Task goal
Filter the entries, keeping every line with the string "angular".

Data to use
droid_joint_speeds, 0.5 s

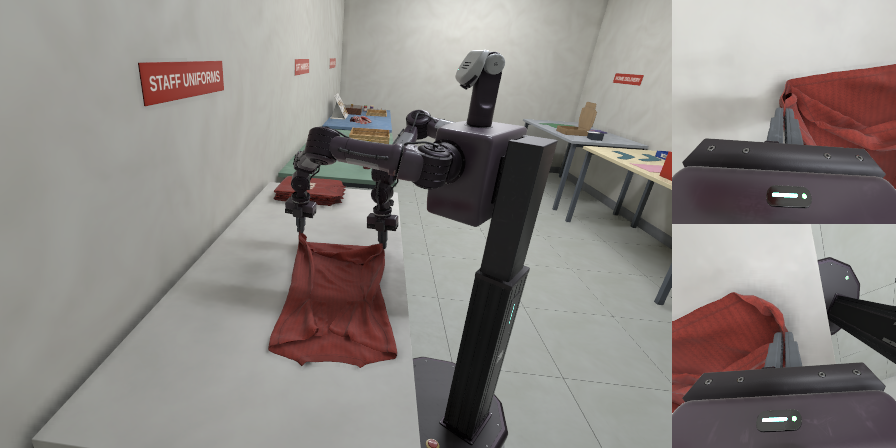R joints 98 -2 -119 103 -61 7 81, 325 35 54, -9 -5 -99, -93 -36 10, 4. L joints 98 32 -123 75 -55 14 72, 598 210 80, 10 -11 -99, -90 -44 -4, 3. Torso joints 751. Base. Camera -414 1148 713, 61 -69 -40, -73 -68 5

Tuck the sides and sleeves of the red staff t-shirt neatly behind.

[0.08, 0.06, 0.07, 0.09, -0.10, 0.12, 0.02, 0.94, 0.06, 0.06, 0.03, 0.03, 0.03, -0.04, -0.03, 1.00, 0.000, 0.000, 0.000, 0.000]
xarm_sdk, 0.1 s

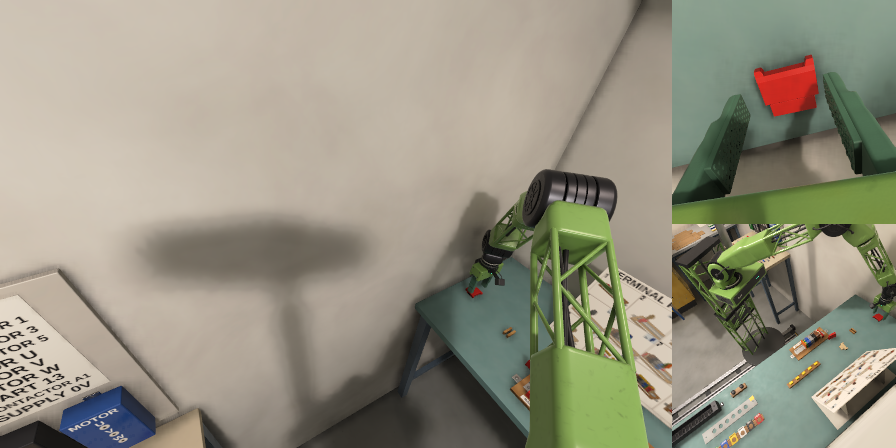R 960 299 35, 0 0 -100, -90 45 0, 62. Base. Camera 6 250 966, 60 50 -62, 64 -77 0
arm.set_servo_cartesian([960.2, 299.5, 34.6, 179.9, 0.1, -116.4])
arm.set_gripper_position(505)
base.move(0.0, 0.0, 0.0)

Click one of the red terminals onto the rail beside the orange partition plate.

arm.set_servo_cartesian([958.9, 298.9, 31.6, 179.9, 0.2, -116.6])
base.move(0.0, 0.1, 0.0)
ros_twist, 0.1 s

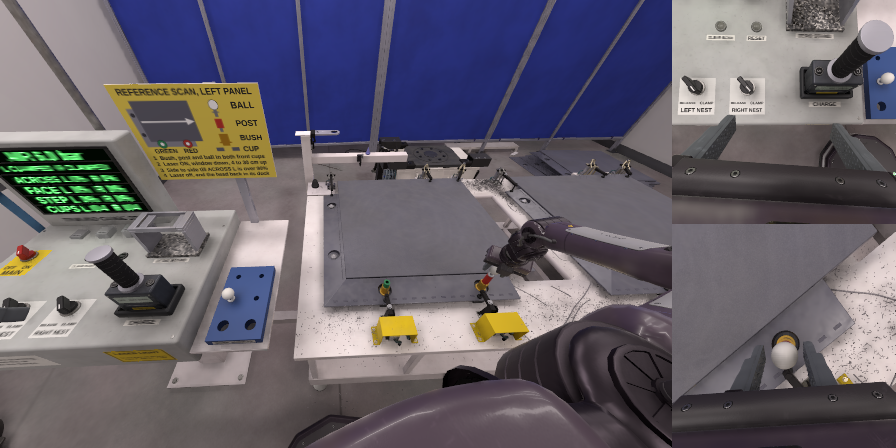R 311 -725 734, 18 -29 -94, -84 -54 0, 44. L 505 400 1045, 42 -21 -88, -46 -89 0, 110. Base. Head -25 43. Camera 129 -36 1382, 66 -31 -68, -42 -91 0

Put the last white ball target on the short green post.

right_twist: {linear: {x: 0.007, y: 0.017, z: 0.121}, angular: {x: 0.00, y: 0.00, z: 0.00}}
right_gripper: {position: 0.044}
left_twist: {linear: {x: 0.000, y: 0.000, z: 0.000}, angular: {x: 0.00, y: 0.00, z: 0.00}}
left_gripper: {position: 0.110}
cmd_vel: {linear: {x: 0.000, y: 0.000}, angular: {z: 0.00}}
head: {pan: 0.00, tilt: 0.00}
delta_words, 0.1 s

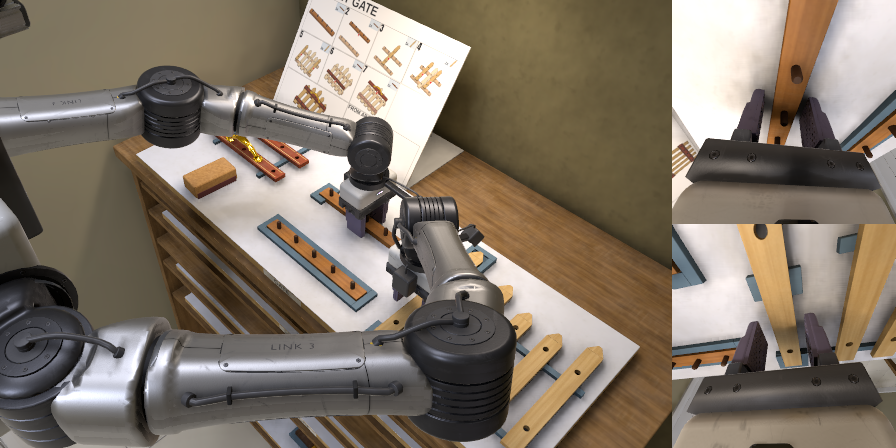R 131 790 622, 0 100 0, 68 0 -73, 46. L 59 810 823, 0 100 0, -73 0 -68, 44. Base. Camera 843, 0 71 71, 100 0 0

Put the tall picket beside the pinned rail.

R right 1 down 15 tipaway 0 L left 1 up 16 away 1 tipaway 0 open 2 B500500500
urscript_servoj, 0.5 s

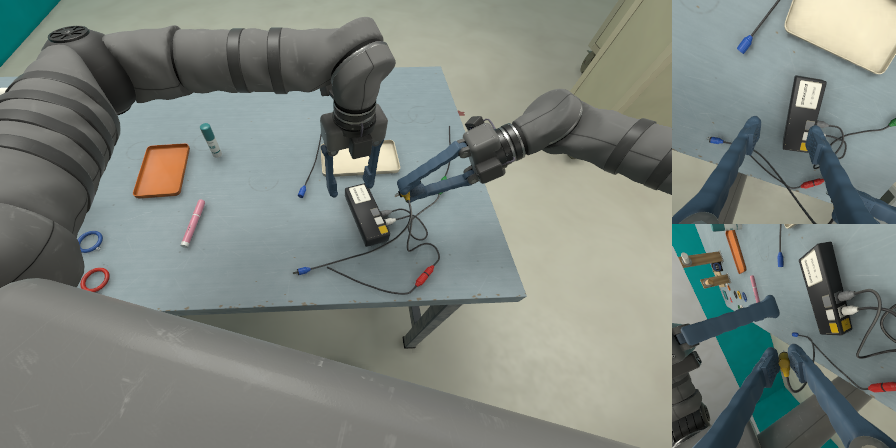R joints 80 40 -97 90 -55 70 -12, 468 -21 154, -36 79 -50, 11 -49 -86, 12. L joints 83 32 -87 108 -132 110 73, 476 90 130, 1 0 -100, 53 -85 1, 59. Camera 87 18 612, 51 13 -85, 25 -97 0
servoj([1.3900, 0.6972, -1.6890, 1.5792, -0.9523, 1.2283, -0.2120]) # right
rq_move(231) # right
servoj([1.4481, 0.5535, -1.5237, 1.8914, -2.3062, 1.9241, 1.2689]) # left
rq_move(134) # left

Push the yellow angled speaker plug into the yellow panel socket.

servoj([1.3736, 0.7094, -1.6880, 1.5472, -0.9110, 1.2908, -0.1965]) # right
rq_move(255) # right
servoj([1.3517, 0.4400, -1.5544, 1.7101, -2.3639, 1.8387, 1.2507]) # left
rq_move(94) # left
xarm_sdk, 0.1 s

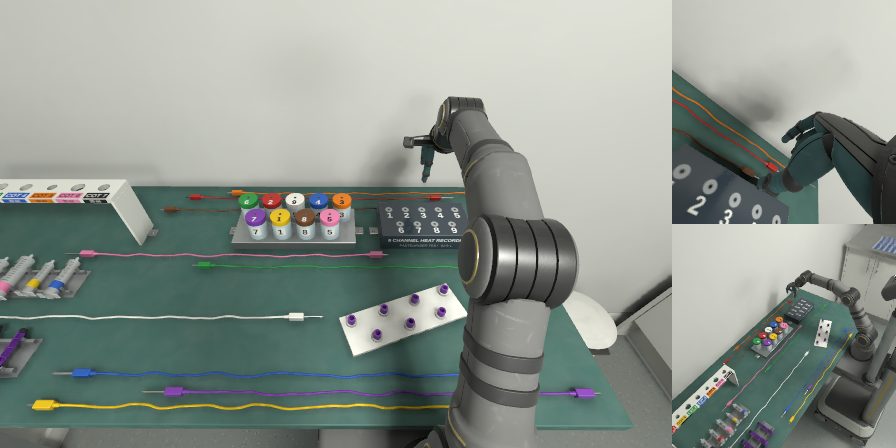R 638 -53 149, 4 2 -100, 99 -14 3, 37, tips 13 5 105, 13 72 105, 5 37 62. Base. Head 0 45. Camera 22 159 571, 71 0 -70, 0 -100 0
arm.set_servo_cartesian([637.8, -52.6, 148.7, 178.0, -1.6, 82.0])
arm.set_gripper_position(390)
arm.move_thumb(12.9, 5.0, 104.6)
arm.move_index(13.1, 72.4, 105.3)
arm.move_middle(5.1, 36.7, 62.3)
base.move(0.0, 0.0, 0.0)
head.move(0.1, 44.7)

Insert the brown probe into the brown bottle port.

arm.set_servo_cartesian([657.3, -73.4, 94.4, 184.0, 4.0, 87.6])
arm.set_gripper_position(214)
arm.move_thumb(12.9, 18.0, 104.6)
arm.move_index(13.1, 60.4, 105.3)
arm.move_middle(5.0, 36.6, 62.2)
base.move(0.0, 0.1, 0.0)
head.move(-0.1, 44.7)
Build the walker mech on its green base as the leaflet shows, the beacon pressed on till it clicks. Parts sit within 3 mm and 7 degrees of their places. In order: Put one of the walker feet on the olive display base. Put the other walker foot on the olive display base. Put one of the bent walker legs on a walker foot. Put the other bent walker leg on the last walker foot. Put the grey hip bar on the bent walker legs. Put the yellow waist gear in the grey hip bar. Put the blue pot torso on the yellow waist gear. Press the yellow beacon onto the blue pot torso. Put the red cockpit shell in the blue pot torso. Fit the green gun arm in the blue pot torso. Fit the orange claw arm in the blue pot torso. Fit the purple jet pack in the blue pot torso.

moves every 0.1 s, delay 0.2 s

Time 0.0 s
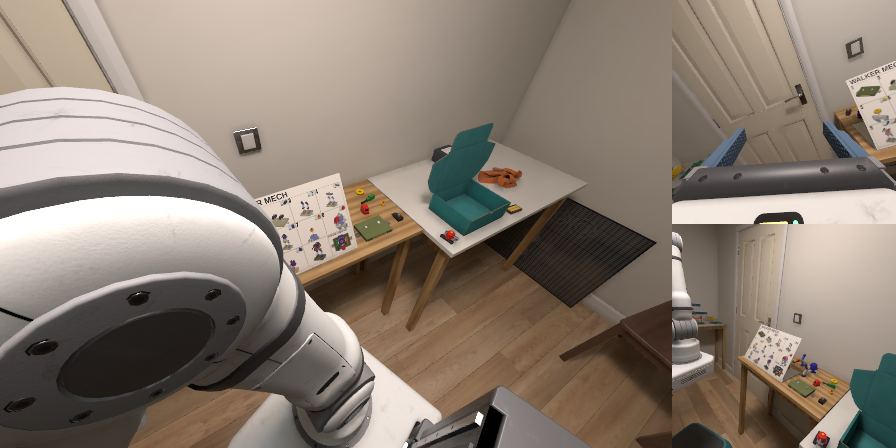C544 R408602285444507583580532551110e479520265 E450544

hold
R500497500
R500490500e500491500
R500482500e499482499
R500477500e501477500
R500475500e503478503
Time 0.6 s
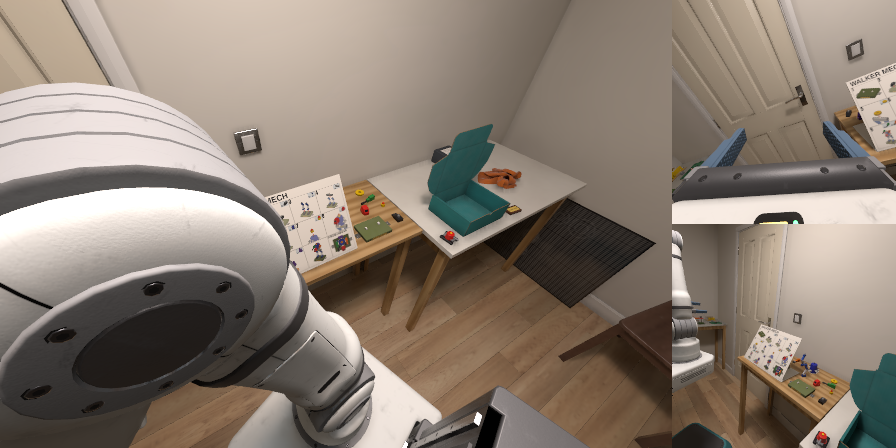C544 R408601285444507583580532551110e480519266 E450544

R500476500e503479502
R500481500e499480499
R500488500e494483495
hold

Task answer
right_twist: {linear: {x: 0.007, y: 0.017, z: 0.121}, angular: {x: 0.00, y: 0.00, z: 0.00}}
left_twist: {linear: {x: 0.000, y: 0.000, z: 0.000}, angular: {x: 0.00, y: 0.00, z: 0.00}}
cmd_vel: {linear: {x: 0.000, y: 0.000}, angular: {z: 0.00}}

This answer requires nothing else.